Huawei founder sounds alarm in China with warning of ‘painful’ decade ahead | huawei

Huawei’s founder has issued a stark warning about the tech company’s future, raising alarm at the candor of his assessment and what it indicates for smaller companies amid China’s economic woes and global recession.

In a leaked internal memo, Ren Zhengfei told Huawei staff that “everyone will feel the chill” and that the company must focus on profit over cash flow and expansion if it is to survive the next three years, indicating more job cuts and divestments.

“The next decade will be a very painful historical period, as the world economy continues to fall,” Ren said, pointing to the pandemic as well as the impact of the Ukraine war and a “continued blockade” by the United States on some Chinese companies. .
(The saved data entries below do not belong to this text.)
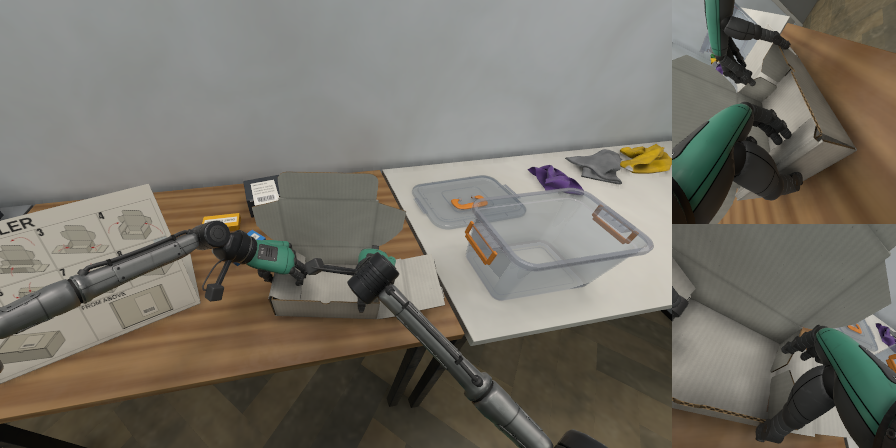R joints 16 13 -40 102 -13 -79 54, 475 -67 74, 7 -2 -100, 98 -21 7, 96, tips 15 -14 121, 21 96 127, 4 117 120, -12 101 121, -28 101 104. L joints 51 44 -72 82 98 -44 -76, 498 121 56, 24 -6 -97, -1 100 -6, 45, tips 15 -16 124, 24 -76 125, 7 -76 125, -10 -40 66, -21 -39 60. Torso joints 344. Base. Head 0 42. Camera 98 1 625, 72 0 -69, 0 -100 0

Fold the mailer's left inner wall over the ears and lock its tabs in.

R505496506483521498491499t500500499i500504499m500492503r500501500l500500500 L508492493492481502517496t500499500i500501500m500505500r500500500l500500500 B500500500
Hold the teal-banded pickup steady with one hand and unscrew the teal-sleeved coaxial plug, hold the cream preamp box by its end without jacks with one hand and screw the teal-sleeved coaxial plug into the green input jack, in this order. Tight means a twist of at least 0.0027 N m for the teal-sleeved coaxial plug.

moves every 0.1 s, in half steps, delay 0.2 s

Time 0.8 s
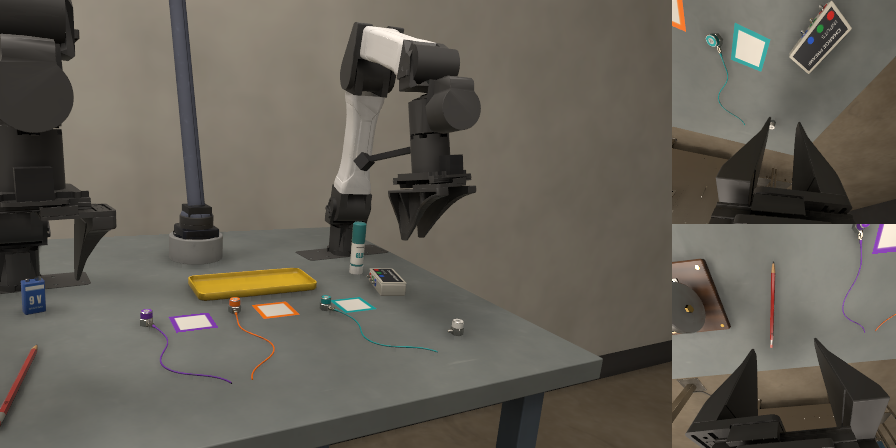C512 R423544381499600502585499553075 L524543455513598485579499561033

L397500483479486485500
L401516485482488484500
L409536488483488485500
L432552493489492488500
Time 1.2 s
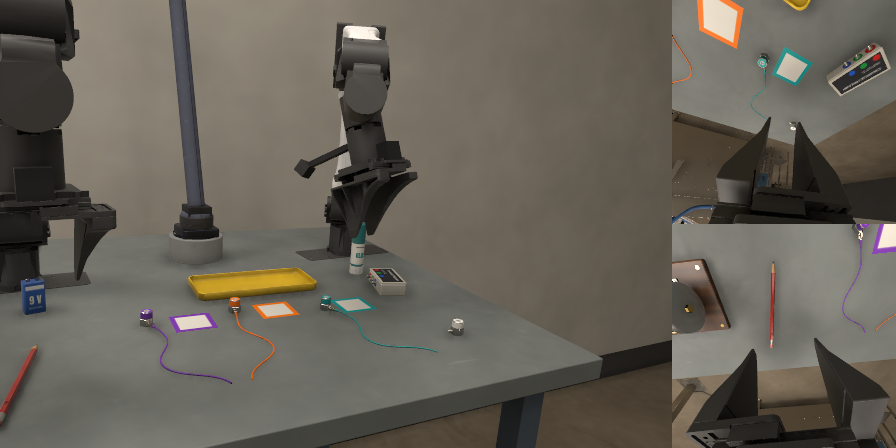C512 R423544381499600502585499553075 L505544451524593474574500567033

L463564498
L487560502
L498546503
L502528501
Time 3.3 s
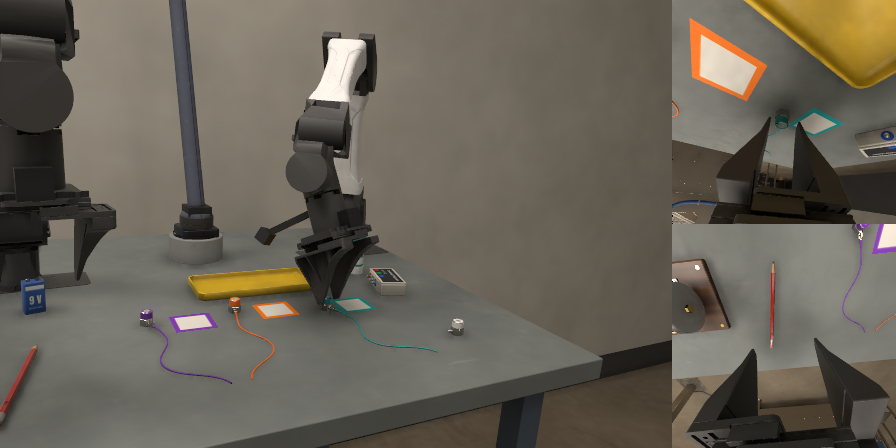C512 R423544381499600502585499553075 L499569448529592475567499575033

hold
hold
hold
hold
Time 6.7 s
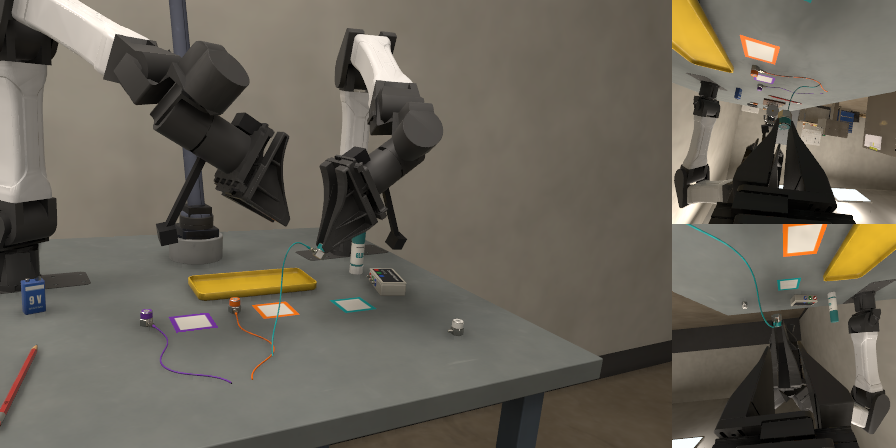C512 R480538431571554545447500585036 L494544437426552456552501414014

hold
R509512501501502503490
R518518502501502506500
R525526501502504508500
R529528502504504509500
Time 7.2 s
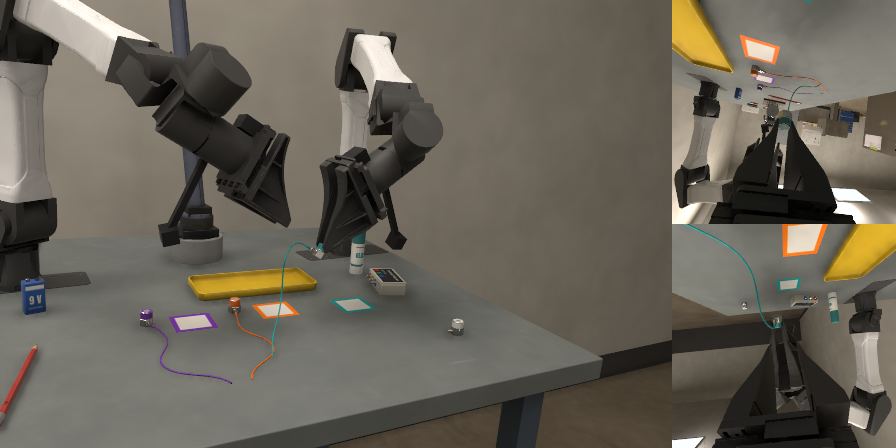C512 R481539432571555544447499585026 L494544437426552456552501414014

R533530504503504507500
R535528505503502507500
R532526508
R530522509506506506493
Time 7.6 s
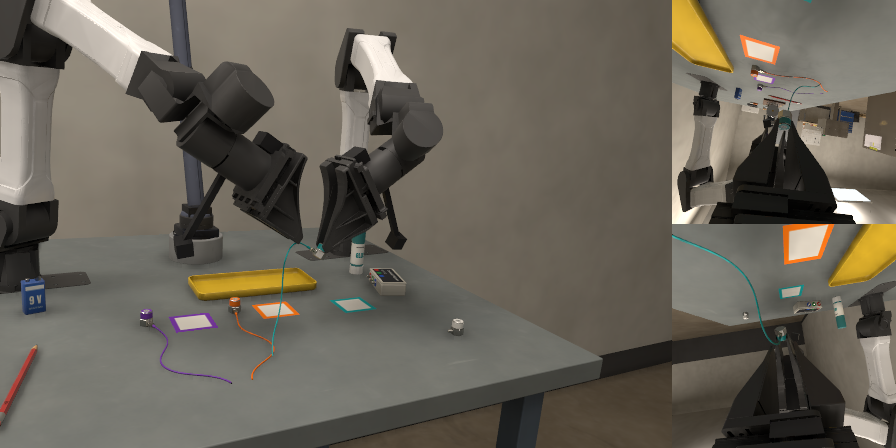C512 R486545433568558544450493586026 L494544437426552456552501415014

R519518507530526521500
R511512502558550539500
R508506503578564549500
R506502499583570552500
“Huawei must lower any overly optimistic expectations for the future and until 2023 or even 2025, we must make survival the most important guideline, and not just survive but survive with quality.”

China’s economy is under pressure from factors including pandemic restrictions, a real estate industry crisis and the collapse of international relations. The country is not expected to reach its economic growth target of 5.5% this year.

Huawei, routinely listed as China’s largest company, is working to manage big drops in revenue and profit. Revenue was down 14% in the first three months of 2022 and its net profit margin shrank to 4.3%, from 11.1% a year earlier, in the three months to March.

It has been a high point of tensions between the United States and China, with Washington and other Western counterparts restricting Huawei from their markets over national security concerns. The company has also been prohibited from buying any foreign technology.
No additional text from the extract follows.